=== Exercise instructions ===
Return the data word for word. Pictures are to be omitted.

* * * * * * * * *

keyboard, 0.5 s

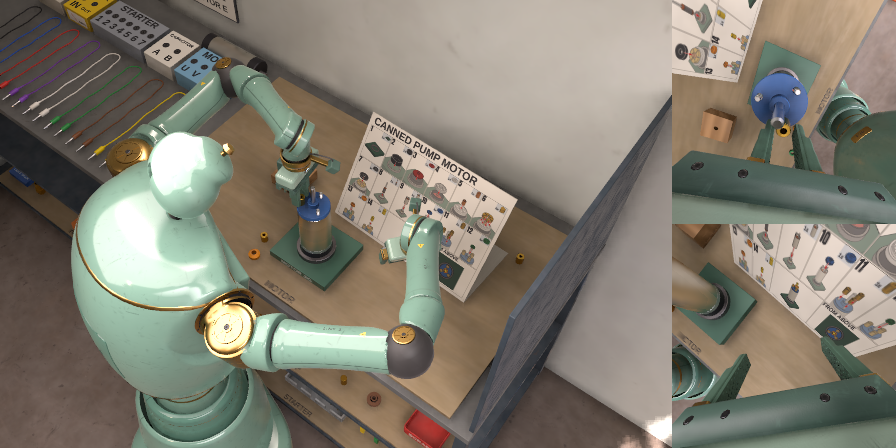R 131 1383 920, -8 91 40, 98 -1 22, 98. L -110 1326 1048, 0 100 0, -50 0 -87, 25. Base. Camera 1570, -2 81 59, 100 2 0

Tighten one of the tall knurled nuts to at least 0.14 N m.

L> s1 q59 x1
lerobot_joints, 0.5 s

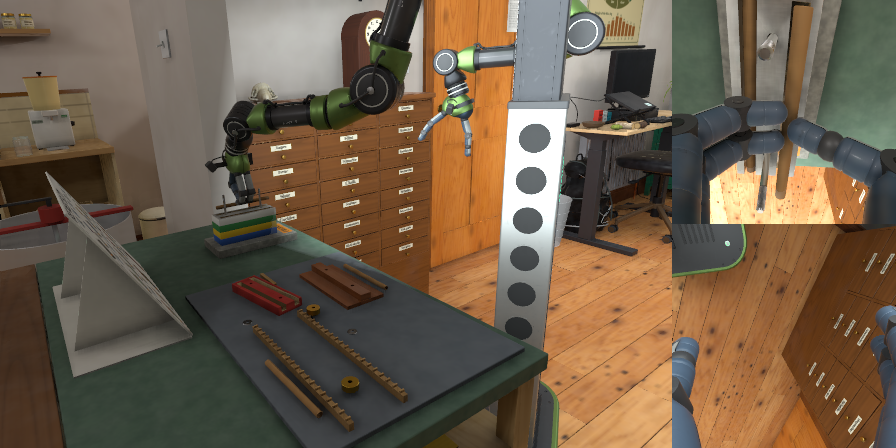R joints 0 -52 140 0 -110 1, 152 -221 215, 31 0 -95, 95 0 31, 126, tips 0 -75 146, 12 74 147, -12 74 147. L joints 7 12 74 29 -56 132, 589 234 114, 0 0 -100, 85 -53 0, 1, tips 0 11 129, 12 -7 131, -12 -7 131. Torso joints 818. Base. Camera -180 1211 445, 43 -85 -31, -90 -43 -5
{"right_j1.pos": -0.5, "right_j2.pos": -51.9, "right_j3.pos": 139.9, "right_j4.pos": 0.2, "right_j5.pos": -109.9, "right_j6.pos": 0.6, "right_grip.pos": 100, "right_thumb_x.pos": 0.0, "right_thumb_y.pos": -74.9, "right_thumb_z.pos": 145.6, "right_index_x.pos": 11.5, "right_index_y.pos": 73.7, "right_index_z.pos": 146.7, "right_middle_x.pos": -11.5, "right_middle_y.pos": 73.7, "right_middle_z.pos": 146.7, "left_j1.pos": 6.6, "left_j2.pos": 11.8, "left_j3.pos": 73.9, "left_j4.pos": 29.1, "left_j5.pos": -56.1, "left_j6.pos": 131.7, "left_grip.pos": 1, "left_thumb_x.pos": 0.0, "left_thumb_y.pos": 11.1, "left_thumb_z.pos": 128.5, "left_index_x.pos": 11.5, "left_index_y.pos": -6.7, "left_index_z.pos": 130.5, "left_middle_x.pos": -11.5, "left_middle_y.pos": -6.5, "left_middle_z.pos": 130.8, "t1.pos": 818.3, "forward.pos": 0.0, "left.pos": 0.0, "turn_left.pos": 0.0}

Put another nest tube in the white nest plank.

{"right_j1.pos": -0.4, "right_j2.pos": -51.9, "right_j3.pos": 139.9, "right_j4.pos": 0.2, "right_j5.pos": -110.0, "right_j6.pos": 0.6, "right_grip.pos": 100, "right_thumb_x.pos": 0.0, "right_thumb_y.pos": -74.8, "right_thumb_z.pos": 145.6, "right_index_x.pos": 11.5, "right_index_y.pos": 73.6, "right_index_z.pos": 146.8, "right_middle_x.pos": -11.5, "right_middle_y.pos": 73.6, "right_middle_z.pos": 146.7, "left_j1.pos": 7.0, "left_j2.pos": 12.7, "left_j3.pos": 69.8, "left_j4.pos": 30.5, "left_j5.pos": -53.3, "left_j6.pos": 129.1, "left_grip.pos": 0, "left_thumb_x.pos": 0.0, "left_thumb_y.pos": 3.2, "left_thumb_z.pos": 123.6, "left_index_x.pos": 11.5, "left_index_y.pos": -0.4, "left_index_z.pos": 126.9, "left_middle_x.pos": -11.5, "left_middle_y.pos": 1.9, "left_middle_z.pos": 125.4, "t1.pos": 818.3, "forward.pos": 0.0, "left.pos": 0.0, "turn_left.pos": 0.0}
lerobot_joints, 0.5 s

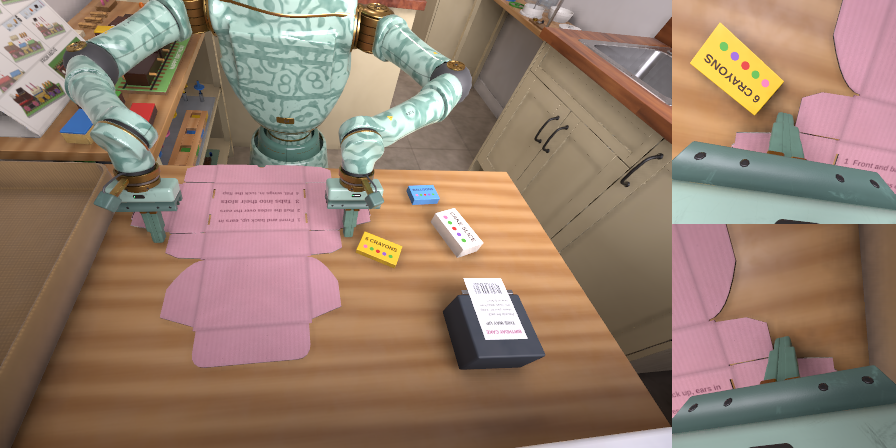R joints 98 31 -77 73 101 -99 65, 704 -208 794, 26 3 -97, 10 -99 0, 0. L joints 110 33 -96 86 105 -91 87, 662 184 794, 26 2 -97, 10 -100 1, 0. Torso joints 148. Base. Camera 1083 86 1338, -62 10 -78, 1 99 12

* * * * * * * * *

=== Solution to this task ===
keyboard, 0.5 s

R 131 1383 920, -8 91 40, 98 -1 22, 98. L -110 1326 1048, 0 100 0, -50 0 -87, 25. Base. Camera 1570, -2 81 59, 100 2 0

Tighten one of the tall knurled nuts to at least 0.14 N m.

L> s1 q59 x1
lerobot_joints, 0.5 s

R joints 0 -52 140 0 -110 1, 152 -221 215, 31 0 -95, 95 0 31, 126, tips 0 -75 146, 12 74 147, -12 74 147. L joints 7 12 74 29 -56 132, 589 234 114, 0 0 -100, 85 -53 0, 1, tips 0 11 129, 12 -7 131, -12 -7 131. Torso joints 818. Base. Camera -180 1211 445, 43 -85 -31, -90 -43 -5
{"right_j1.pos": -0.5, "right_j2.pos": -51.9, "right_j3.pos": 139.9, "right_j4.pos": 0.2, "right_j5.pos": -109.9, "right_j6.pos": 0.6, "right_grip.pos": 100, "right_thumb_x.pos": 0.0, "right_thumb_y.pos": -74.9, "right_thumb_z.pos": 145.6, "right_index_x.pos": 11.5, "right_index_y.pos": 73.7, "right_index_z.pos": 146.7, "right_middle_x.pos": -11.5, "right_middle_y.pos": 73.7, "right_middle_z.pos": 146.7, "left_j1.pos": 6.6, "left_j2.pos": 11.8, "left_j3.pos": 73.9, "left_j4.pos": 29.1, "left_j5.pos": -56.1, "left_j6.pos": 131.7, "left_grip.pos": 1, "left_thumb_x.pos": 0.0, "left_thumb_y.pos": 11.1, "left_thumb_z.pos": 128.5, "left_index_x.pos": 11.5, "left_index_y.pos": -6.7, "left_index_z.pos": 130.5, "left_middle_x.pos": -11.5, "left_middle_y.pos": -6.5, "left_middle_z.pos": 130.8, "t1.pos": 818.3, "forward.pos": 0.0, "left.pos": 0.0, "turn_left.pos": 0.0}

Put another nest tube in the white nest plank.

{"right_j1.pos": -0.4, "right_j2.pos": -51.9, "right_j3.pos": 139.9, "right_j4.pos": 0.2, "right_j5.pos": -110.0, "right_j6.pos": 0.6, "right_grip.pos": 100, "right_thumb_x.pos": 0.0, "right_thumb_y.pos": -74.8, "right_thumb_z.pos": 145.6, "right_index_x.pos": 11.5, "right_index_y.pos": 73.6, "right_index_z.pos": 146.8, "right_middle_x.pos": -11.5, "right_middle_y.pos": 73.6, "right_middle_z.pos": 146.7, "left_j1.pos": 7.0, "left_j2.pos": 12.7, "left_j3.pos": 69.8, "left_j4.pos": 30.5, "left_j5.pos": -53.3, "left_j6.pos": 129.1, "left_grip.pos": 0, "left_thumb_x.pos": 0.0, "left_thumb_y.pos": 3.2, "left_thumb_z.pos": 123.6, "left_index_x.pos": 11.5, "left_index_y.pos": -0.4, "left_index_z.pos": 126.9, "left_middle_x.pos": -11.5, "left_middle_y.pos": 1.9, "left_middle_z.pos": 125.4, "t1.pos": 818.3, "forward.pos": 0.0, "left.pos": 0.0, "turn_left.pos": 0.0}
lerobot_joints, 0.5 s

R joints 98 31 -77 73 101 -99 65, 704 -208 794, 26 3 -97, 10 -99 0, 0. L joints 110 33 -96 86 105 -91 87, 662 184 794, 26 2 -97, 10 -100 1, 0. Torso joints 148. Base. Camera 1083 86 1338, -62 10 -78, 1 99 12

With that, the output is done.